Every man had his own gun and knapsack; the l
argest of the dragons bore a hundred men or more. And their talons were not empty: they carried, laboring, also whole caissons of ammunition, enormous sacks of food, and, shockingly, nets full of live animals: these, being deposited into the pens and cut free, went wandering about in aimless daze, knocking into the walls and falling over, as visibly drugged as the pigs Temeraire had carried over the mountains, not so very long ago. Laurence sinkingly recognized the damnable cleverness of the scheme: if the French dragons had carried their own rations with them in this manner, there could be any number of them brought along, and not the few dozen which were counted the sum total who could be sustained by an army on the march through hostile territory.
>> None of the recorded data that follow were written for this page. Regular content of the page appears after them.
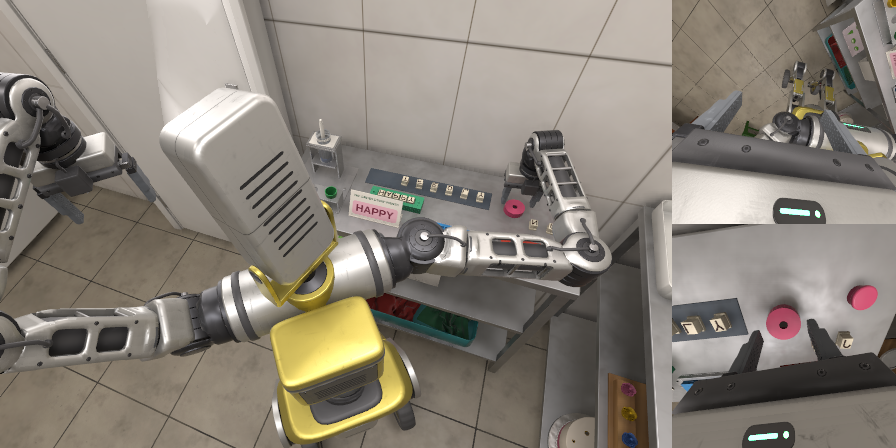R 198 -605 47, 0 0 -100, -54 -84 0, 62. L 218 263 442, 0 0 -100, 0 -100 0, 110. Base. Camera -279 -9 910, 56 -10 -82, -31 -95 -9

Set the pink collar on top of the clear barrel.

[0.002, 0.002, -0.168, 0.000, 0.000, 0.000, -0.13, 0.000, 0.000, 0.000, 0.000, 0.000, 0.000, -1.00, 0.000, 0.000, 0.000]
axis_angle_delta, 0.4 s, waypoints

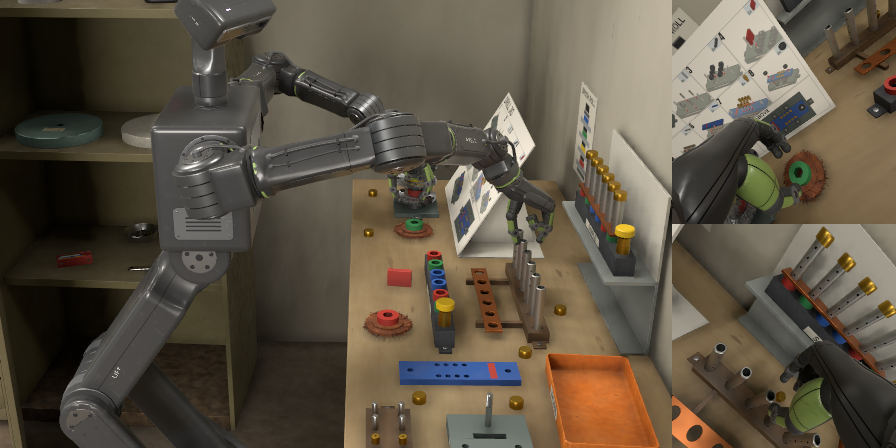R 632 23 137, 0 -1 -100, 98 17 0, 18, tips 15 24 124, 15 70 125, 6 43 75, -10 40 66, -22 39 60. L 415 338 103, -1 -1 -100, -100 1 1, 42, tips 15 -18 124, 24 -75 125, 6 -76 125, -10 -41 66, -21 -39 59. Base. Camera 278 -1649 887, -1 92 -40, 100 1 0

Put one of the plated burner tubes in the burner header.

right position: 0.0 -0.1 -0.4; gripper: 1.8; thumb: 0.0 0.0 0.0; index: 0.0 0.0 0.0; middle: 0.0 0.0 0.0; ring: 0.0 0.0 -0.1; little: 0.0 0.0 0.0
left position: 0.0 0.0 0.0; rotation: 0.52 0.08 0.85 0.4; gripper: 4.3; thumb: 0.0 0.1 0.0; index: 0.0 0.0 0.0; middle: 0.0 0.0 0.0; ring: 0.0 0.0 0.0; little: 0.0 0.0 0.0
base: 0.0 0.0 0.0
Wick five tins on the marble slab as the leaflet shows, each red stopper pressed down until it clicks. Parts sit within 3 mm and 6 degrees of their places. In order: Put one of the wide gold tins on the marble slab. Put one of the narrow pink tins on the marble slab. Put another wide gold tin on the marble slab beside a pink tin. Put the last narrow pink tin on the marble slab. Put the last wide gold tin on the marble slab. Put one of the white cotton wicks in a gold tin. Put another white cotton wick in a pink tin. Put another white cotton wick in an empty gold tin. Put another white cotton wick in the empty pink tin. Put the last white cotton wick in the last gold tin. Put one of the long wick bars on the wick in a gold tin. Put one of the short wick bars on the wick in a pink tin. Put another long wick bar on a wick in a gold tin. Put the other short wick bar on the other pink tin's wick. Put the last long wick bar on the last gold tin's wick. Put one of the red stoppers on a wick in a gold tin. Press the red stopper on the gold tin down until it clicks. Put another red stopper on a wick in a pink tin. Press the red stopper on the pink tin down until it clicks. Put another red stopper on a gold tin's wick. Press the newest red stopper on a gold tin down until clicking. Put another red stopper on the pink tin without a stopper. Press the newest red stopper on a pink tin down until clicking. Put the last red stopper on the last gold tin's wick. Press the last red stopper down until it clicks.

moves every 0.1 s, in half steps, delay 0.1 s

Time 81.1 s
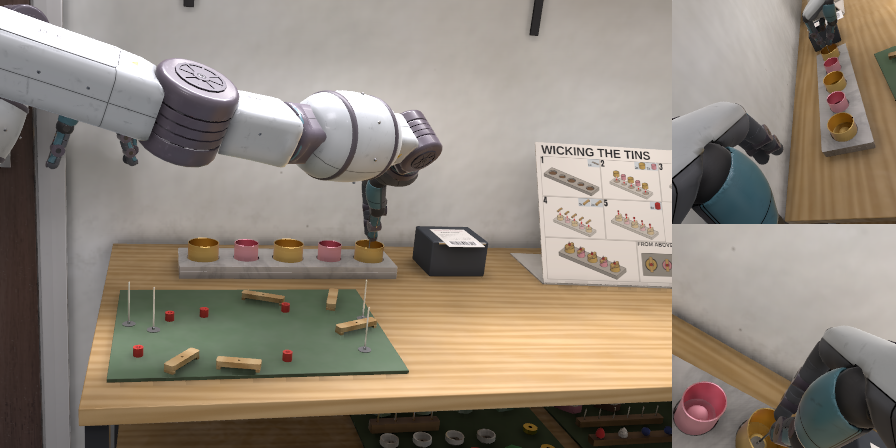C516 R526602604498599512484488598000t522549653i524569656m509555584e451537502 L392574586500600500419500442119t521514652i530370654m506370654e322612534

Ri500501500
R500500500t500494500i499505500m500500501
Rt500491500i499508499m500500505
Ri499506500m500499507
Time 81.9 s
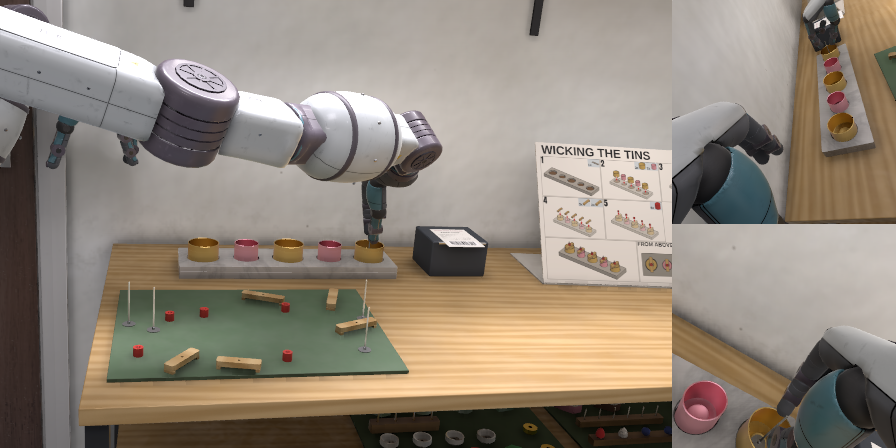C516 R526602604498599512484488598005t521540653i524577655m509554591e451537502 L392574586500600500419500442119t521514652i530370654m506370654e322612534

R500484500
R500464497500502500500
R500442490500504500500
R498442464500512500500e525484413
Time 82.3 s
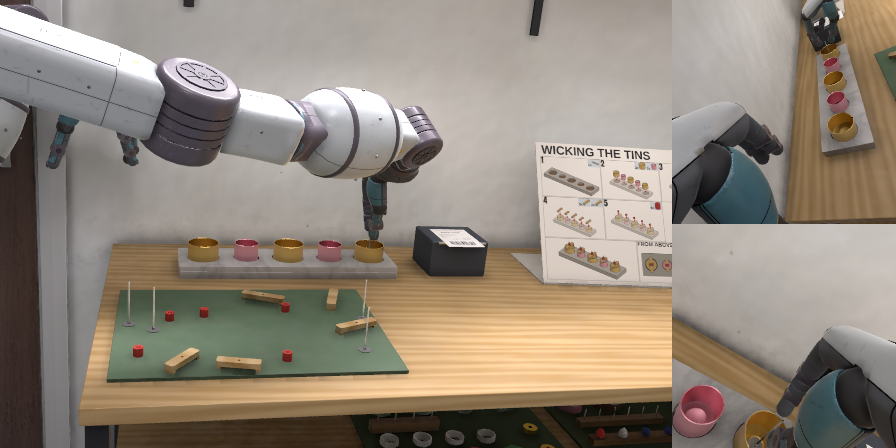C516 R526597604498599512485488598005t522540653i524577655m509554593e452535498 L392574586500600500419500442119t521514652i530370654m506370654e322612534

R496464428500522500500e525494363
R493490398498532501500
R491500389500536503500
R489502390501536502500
In the course of ten minutes, nearly a thousand men had been assembled on the ground, and the dragons were already turning back for fresh loads; they were coming, Laurence estimated, scarcely a distance of five miles, but five miles with no road, heavily forested and broken by the river. A corps of men would ordinarily have taken a few hours to come across it; instead in minutes they were landing in their new positions.
How Bonaparte had induced his men to consent to attach themselves to dragons and be carried through the air, Laurence could scarcely imagine and had no time to consider; Badenhaur was inarticulately pulling him away. In the distance were rising the heavy-weights of l’Armée de l’Air, the great Chevaliers and Chansons-de-Guerre in all their massive and terrible splendor, on a course for the summit itself, and they were carrying not food nor ammunition but field guns.